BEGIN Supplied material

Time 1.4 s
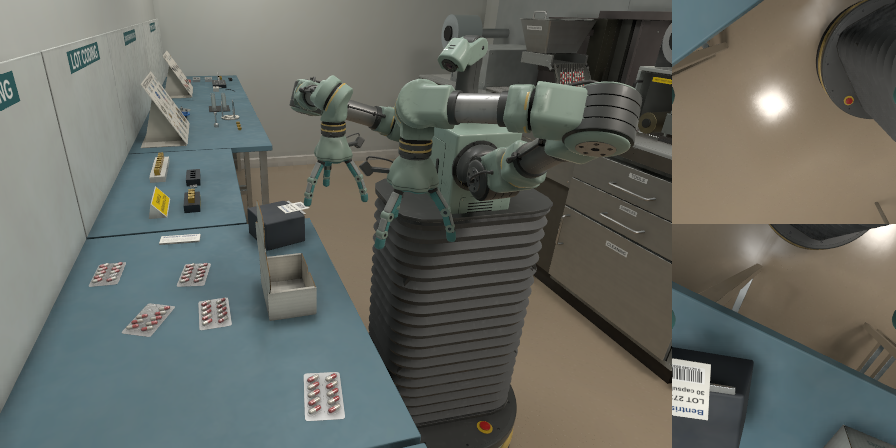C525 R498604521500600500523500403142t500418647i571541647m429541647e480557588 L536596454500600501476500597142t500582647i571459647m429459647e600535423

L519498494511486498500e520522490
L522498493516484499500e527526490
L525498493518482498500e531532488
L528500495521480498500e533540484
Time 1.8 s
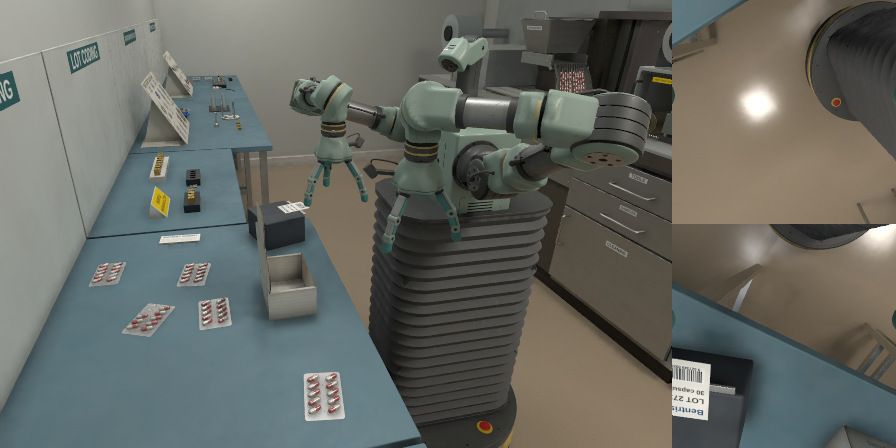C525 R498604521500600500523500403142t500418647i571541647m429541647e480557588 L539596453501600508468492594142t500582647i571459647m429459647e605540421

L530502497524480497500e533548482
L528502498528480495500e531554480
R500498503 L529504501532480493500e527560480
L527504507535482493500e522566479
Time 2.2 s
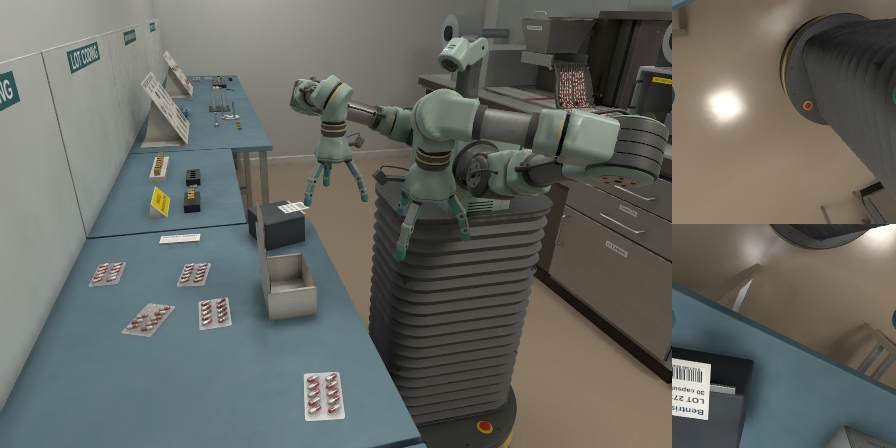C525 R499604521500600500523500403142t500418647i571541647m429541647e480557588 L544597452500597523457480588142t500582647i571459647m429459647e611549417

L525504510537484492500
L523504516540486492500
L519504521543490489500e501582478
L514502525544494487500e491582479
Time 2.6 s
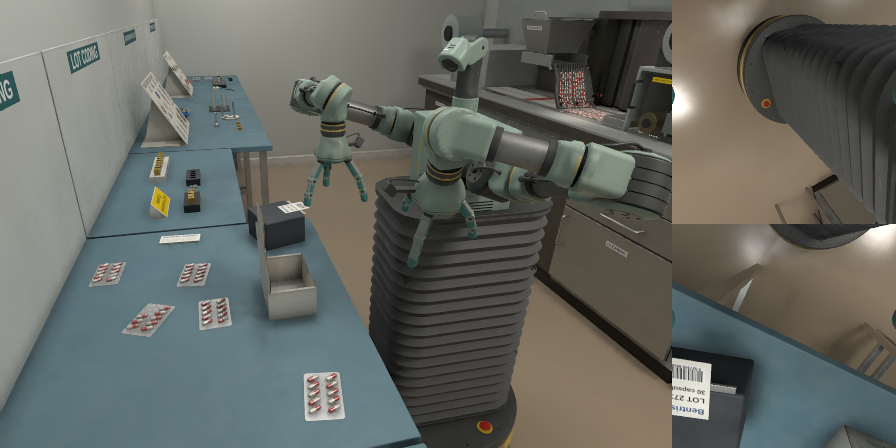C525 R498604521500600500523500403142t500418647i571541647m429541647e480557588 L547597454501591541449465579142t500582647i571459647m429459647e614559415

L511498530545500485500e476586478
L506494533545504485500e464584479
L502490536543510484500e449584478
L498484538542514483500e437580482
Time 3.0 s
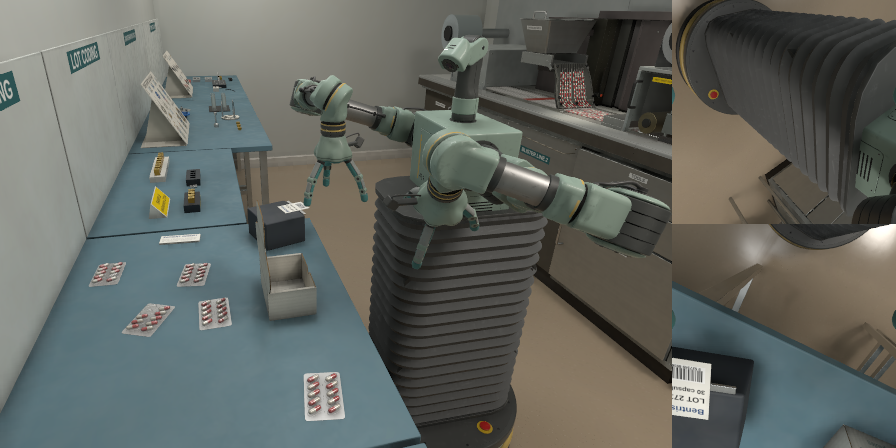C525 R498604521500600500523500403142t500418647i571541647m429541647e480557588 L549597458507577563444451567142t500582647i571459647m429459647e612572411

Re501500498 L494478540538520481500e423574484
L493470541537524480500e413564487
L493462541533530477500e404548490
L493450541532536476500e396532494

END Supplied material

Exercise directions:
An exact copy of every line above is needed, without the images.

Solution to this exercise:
Time 1.4 s
C525 R498604521500600500523500403142t500418647i571541647m429541647e480557588 L536596454500600501476500597142t500582647i571459647m429459647e600535423

L519498494511486498500e520522490
L522498493516484499500e527526490
L525498493518482498500e531532488
L528500495521480498500e533540484
Time 1.8 s
C525 R498604521500600500523500403142t500418647i571541647m429541647e480557588 L539596453501600508468492594142t500582647i571459647m429459647e605540421

L530502497524480497500e533548482
L528502498528480495500e531554480
R500498503 L529504501532480493500e527560480
L527504507535482493500e522566479
Time 2.2 s
C525 R499604521500600500523500403142t500418647i571541647m429541647e480557588 L544597452500597523457480588142t500582647i571459647m429459647e611549417

L525504510537484492500
L523504516540486492500
L519504521543490489500e501582478
L514502525544494487500e491582479
Time 2.6 s
C525 R498604521500600500523500403142t500418647i571541647m429541647e480557588 L547597454501591541449465579142t500582647i571459647m429459647e614559415

L511498530545500485500e476586478
L506494533545504485500e464584479
L502490536543510484500e449584478
L498484538542514483500e437580482
Time 3.0 s
C525 R498604521500600500523500403142t500418647i571541647m429541647e480557588 L549597458507577563444451567142t500582647i571459647m429459647e612572411

Re501500498 L494478540538520481500e423574484
L493470541537524480500e413564487
L493462541533530477500e404548490
L493450541532536476500e396532494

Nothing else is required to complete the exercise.